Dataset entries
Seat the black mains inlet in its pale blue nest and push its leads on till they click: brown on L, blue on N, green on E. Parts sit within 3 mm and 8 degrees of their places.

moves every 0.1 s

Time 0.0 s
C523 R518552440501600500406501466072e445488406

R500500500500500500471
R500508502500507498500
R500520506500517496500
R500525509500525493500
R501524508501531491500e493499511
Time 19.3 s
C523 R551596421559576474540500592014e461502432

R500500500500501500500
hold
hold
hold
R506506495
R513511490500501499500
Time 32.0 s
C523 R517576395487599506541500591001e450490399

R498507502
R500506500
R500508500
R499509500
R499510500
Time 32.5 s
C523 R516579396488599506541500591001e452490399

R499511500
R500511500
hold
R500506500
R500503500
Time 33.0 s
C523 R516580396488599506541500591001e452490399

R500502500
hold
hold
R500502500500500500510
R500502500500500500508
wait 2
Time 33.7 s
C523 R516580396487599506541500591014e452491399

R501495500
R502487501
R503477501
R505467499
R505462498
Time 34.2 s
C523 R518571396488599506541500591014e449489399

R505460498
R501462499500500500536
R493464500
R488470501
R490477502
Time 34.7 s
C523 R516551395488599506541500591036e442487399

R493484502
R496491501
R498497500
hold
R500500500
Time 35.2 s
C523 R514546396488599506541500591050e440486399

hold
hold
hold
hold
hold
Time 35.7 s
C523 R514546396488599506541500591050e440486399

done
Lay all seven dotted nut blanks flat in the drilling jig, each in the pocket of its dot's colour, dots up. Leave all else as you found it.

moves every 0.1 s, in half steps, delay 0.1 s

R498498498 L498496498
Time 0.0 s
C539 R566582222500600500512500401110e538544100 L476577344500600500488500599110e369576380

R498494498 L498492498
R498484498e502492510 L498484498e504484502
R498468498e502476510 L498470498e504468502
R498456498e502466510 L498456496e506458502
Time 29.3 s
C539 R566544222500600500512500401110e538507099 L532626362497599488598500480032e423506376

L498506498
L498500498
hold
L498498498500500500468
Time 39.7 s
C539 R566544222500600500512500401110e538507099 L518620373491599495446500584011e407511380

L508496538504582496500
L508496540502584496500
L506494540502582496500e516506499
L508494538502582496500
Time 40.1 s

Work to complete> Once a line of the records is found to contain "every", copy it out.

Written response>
moves every 0.1 s
moves every 0.1 s, in half steps, delay 0.1 s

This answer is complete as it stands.